Она не была столь уязвима, как некоторые бездомные, — или так мне казалось одно время. Те стояли целый день с протянутой рукой или пеностироловой кружкой и просили такими слабыми голосами: помогите мне, пожалуйста, помогите мне. Она не была и озлобленной, как те, что стучали ногами, поворачивались во все стороны и выкрикивали предупреждения и угрозы. Но она была на этой станции каждый день, и я начала ею интересоваться.

Наблюдая за ней, я вспоминала о времени, когда мне самой некуда было податься. Было несколько лет, когда я проводила ночи в кафетериях или прямо на улице, а при удаче спала на полу в квартире подруги. Я думала о певунье, когда мыла тарелки. Ей давно не приходилось мыть тарелки. Наверное, она находит еду среди отбросов, а в ночлежке ее обслуживают, там она поест и уходит из-за стола. Интересно, что она делает ночью. Иногда мне было страшно думать об этом. Удивительно — как она может закрыть глаза и заснуть на станции метро или в парке, где с нею может случиться что угодно? Я решила пойти за ней ночью, чтобы узнать, где она ест, где находит туалет, где спит. Я видела, как она стоит и поет или говорит — ничего другого. В самом деле, я видела ее сидящей только раз или два, в разгар оживленного разговора с мужчиной, державшим на коленях сумку с алюминиевыми банками.

Очень трудно рассказывать, что я видела и что сделала. Хотелось бы мне суметь встать, как она, и петь посреди города — и в разгар работы, и когда все валят домой, к своим семьям, к своим возлюбленным, к своим застольным встречам. Хотелось бы мне суметь подняться и запеть во весь голос, громче, чем экспресс, пролетающий через станцию метро, или местный поезд, с грохотом тормозящий, открывающий двери.
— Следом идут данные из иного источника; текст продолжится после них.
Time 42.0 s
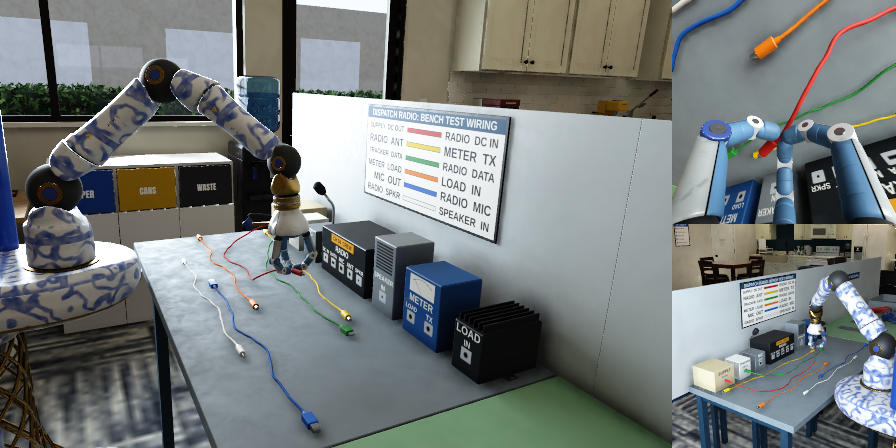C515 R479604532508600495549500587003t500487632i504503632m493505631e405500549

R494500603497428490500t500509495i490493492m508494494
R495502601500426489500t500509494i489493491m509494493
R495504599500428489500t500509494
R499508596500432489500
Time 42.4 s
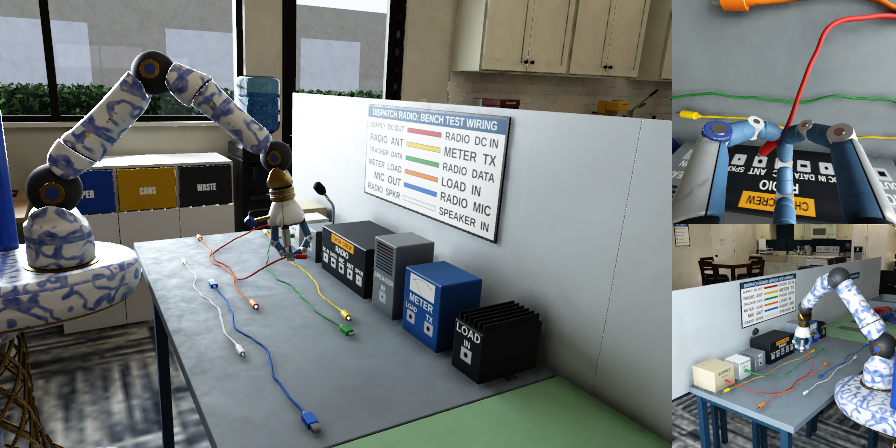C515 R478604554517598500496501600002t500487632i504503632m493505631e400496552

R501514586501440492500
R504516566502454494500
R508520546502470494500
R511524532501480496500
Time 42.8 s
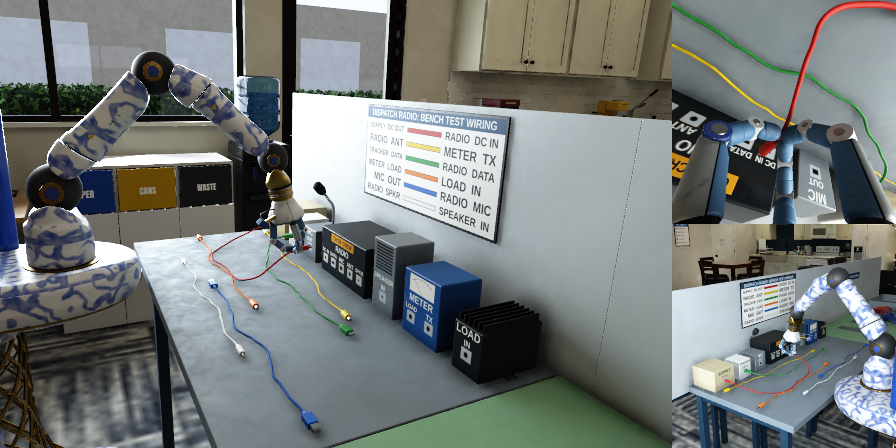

Это было время, когда многих людей выпускали из психиатрических лечебниц города, потому что для них там не было места. Это было время, когда люди сталкивали друг друга с платформ метро и их переезжали поезда. Это было время, когда слова оставили меня. Я теряла имена вещей. Не могла назвать то, чего хотят люди, ради чего ходят на работу или за покупками; каждый день появлялись всё новые ненужные вещи. Не могла назвать то, чего хотят люди от других людей. Не могла назвать части тела и сказать, как они действуют. Я даже не могла заставить себя раскрыться. Перестала ощущать удовольствие и перестала искать его.

Даже мой голос стал тихим, но в это время я все-таки думала о ее пении — как она смешна, и как она тем не менее швыряет голос в воздух, как наполняет им станцию, и никто не остановит ее. Никто не выгнал ее и не обидел, во всяком случае, я этого не видела. Люди обычно вели себя как ее пленники, а ведь она была из тех, кому следовало их опасаться. В конце концов это они оказывали ей милость, разрешая околачиваться на станции.

То же самое было по всему городу. Когда субботним утром я пробиралась к станции по переходу от Порт-Оторити, по пути на работу, я видела людей, лежащих вдоль стен; кто-то еще спал, другие жевали черствый кусок хлеба или что-нибудь из мусорного бака, иные просто таращились. Здесь они провели ночь, но ранним утром приходят полицейские и гонят их прочь, всех — до окончания часа пик. Я начала искать ее, но никто не пел. Слышен был только гортанный храп бездомных, лежащих под слоями тряпья, обмотанного у них вокруг шеи, как истрепанные удавки. Стены сохраняют их запах надолго после того, как полицейские прогонят этих людей, — стены вокруг меня, стены впереди меня, грязные и окровавленные стены.

Становится нехорошо, когда я думаю об этом времени. Не было часа, чтобы в голове не крутилась песня этой женщины. Я не могла сосредоточиться ни на чем другом и стала подолгу блуждать по ночам, так же, как прежде, когда не было жилья, или когда в квартире жило слишком много народа и не было покоя, или когда не работало отопление и это становилось невыносимым. Я стала выходить поздно, даже без денег на такси в кармане, чтобы все было, как прежде — когда у меня не было выбора. Думала — положусь на судьбу, но ничего не менялось, ничего не происходило.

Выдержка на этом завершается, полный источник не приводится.